Alex adds that dieters are assigned to a support group within the app as well. These are “other people that are going through the same thing and are at the same points in the readings as you. You can interact and post things about where you are in the journey at any specific time,” which can make dieters feel less isolated.
That support can be critical for staying on track.
The handy app lives on your phone, which is probably with you 24/7, so it’s relatively easy to add in all your food and activity during the course of the day. Alex also notes that once you pay for the program, you have access to an enormous library of healthy and tasty recipes. She says this access helped her make good decisions in the kitchen when preparing meals.
Holley adds that Noom “does not require you to purchase special food or supplements. Thankfully the creators of this program realize that people need to learn to eat regular foods, the same ones that they’ll eat when they’re no longer following this app or program.”
Learn moderation for the long haul.
Another reason Alex says she was successful using Noom was because no specific foods are outlawed. The program uses a green-yellow-red food classification system and encourages dieters to consume mostly green foods — vegetables, fruits and whole grains — and limit red foods, such as baked goods, fried foods and processed meats. But, Alex says if she eats something in the red category, “they don’t make me feel bad about it.”
Instead, the program helped her figure out how to incorporate her favorite foods — wine, Thai food and burrata cheese — in a sensible, sustainable way. “It’s all about finding balance in your life and making it successful for the long run,” she says.
Similarly, Craig adds, “I like that it didn’t cut out foods. Eat whatever you want, just be reasonable.”
Adopt a routine.
Craig says he liked that the program helped him reframe how weight loss works. He liked that he got “into a routine of doing the readings and weighing yourself every day.”
Doing so helped elucidate to him that “a 5-pound fluctuation one day to the next is not a big deal. And, in fact, you should expect it. Understanding those fluctuations and what your true weight-loss graph looked like was really interesting for me.”
Find what works for you.
Despite having been skeptical in the beginning, Craig now says that Noom worked for him, and he learned a lot along the way about different approaches to eating such as the keto diet, intermittent fasting and other dietary patterns that helped him adjust the way he was eating.
“If I didn’t use the app and start learning more about those different diet types and the psychology behind it, I don’t think I would have tried it,” he says.
A few words of caution
Holley notes that while Noom positions itself as more of a psychology-based approach to lifestyle change than a diet per se, that might not be true.
“Noom claims that it’s the ‘anti-diet’ for all those who are done with dieting. But is it really? For each account I’ve heard and read, all users are assigned a very low calorie amount, around 1,200 calories per day. This is incredibly low, aka definitely a diet. This is the same amount of calories that the U.S. Dietary Guidelines recommends for 4- to 8-year-old nonactive children.

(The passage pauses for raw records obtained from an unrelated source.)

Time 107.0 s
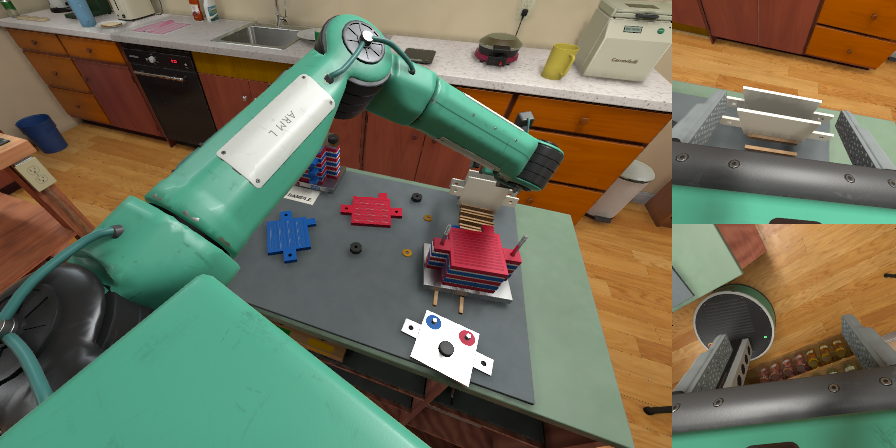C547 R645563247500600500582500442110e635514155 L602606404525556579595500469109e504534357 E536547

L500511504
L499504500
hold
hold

I’m not sure why or how Noom recommends such a low calorie level for adults, but this is ridiculous to think that a grown adult should get that level of calories.”
She also notes that a smaller percentage of dieters have found success using the program than some of the marketing materials might suggest. According to a 2016 study, many people dropped out of the program before the end of the six-month study period. In the end, for “about 86% of users, the program failed them long term,” Holley says.
“Is Noom the anti-diet it claims to be? Nope, not even a little bit, not at all. It’s a wolf in sheep’s clothing,” she adds.
Tips that worked for real people using Noom:
— Know yourself.
— Keep goals reasonable and realistic.
— Rely on your coach.
— Rely on your cohort.
— Track everything.
— Learn moderation for the long haul.
— Adopt a routine.
— Find the eating approach that works for you.